Picture yourself during colonial times, searching for a spot to start a new settlement. Why just plunk your cornerstones down anywhere when you could have the perfect town site? Among other amenities, this ideal spot might feature:
- a river that is navigable all the way to the Atlantic,
- rapids and falls to power saw mills and grist mills,
- maybe even a little elevation to build houses above the mosquito-thickened swamps in the lowlands.
It’s no coincidence that cities like Richmond, Virginia; Washington, DC; Trenton, New Jersey; and Hartford, Connecticut, all boast just these features. From Georgia to Massachusetts, these and other cities are lined up like a string of stars along an important geologic boundary called the Fall Line. The Fall Line is where the hard rock core of the piedmont and Appalachians meets the soft sediment of the coastal plain.
Those city founders knew a good thing when they found it. In Richmond, for example, the story goes that “in 1607, after 10 days of travel up Powhatan’s River (later known as the James River), Captain John Smith and 120 men from Jamestown, Virginia, settled at the river’s highest navigable location.” (http://www.u-s-history.com/pages/h3916.html). Further north, Lowell, Massachusetts, became a thriving industrial town, especially for textiles, and as noted in the city history (here), “Its earliest history and development are anchored on the Pawtucket Falls.”
Townsites that Rock
Grab a map and try a connect- the-dots between these Fall Line cities (a suggested activity for your students, too). Congratulations – you’ve created a simple geologic map. Here’s one of Virginia, showing the Fall Line, with an excellent overview discussion, too.

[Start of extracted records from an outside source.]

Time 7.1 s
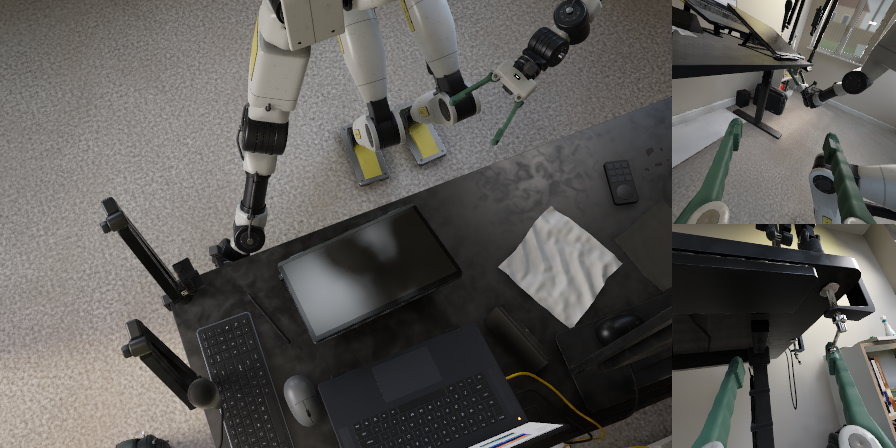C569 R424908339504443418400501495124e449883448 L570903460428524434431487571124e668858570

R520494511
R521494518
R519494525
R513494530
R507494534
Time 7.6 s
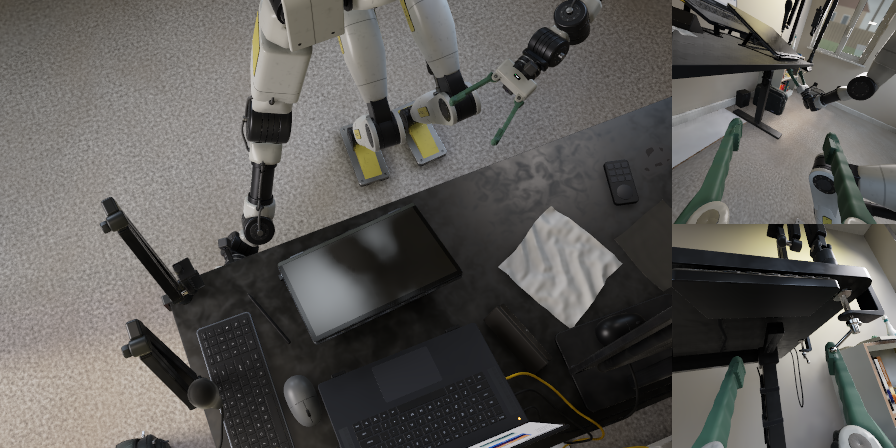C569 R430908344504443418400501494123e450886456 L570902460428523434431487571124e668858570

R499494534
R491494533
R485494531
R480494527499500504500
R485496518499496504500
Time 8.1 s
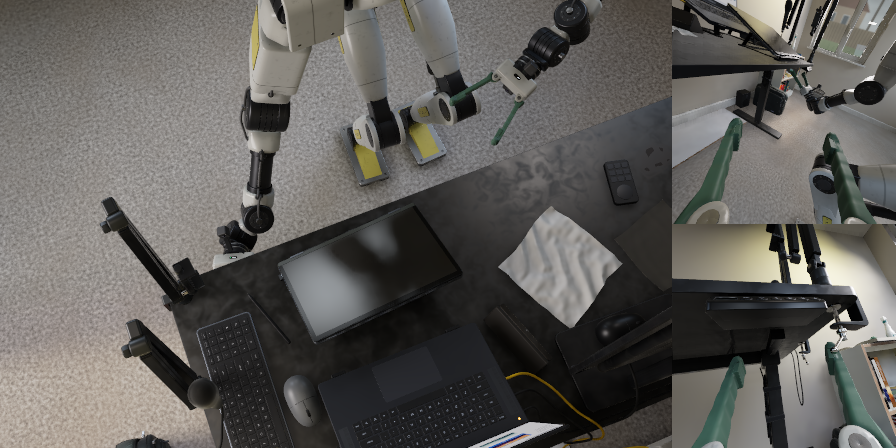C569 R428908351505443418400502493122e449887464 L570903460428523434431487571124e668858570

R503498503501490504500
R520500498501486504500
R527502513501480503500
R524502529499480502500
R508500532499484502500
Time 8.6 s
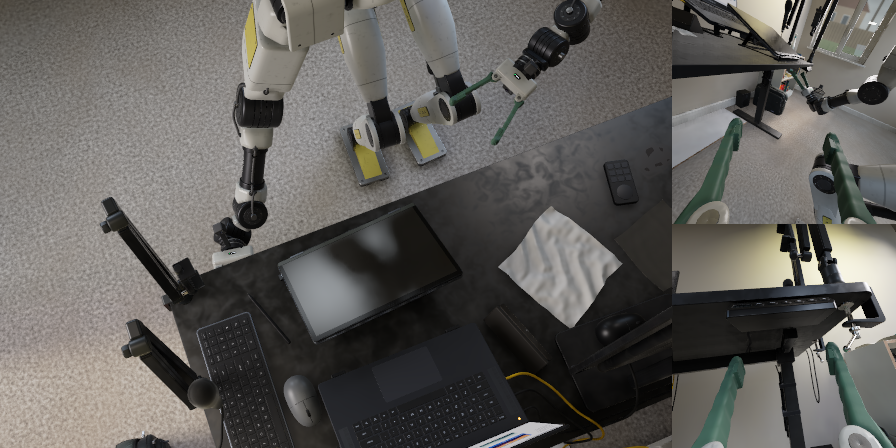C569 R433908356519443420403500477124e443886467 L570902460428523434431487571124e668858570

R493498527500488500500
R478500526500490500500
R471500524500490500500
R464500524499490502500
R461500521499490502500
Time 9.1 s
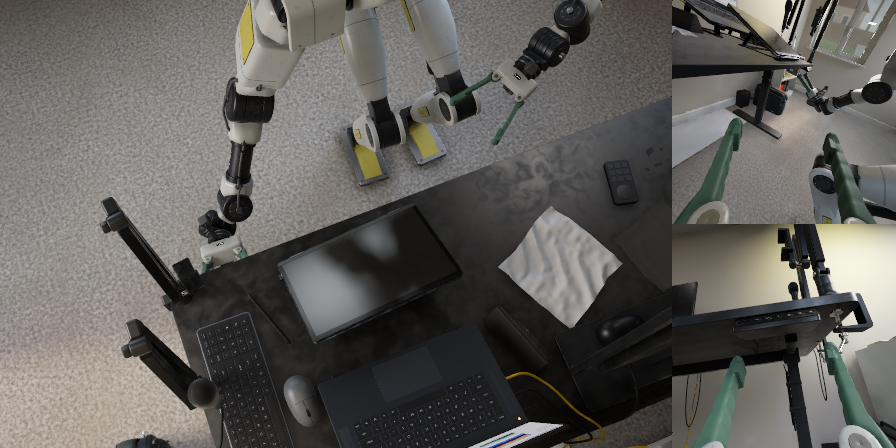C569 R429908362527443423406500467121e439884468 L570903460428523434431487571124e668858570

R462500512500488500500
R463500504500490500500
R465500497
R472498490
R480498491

When rivers flow over that boundary between ancient hard rock and relatively young, soft layers of sediment, they literally fall off the edge of the (old) continent into the geological coastal zone. Great Falls on the Potomac River cascades 70 vertical feet, yet within a few miles the river becomes the placid, cherry blossom lined tidal waterway we know in Washington DC. Virginia’s capital, Richmond, is built along the banks of the James River where it dashes over the falls of the James River into navigable water. Augusta, Georgia, of golf tournament fame, is another colonial settlement created along the fall line, the furthest boats could get up the Savannah River.
These places provided town founders with the hydropower to develop industry, and the navigable shipping access for trade and supply. In short, the geologic setting provided the foundation for economic and social success.
Since I’m originally a geologist I get particular satisfaction knowing that geology exerts such a strong influence on human settlement. With your students, and some hints below, explore some other examples, subtle and not so subtle.
Have students compare a geologic map of the east with a road map. What cities line up on it? (Hint: Interstate 95 roughly follows the Fall Line).
Very simple map showing the coastal plain vs. Appalachians (does not show rock types) may suffice: e.g. http://www.sagessite.com/usgeog.htm
This more detailed map is a 1960s geologic map from the United States Geologic Survey, from this website.
The Fall Line is just one example of how geology influences human settlement and economic patterns. Other ways include bedrock control on topography, (such as valleys and ridges), availability of groundwater or surface water, ease or difficulty of access (flat land is easier to build roads across unless it’s marshy), and location of mineral resources.
Have students select a state. Consider one city or overall population patterns. With some research into the city history, local natural resources, or geology (check each states geological survey), identify topographic or geologic factors that might have influenced the location of these settlements.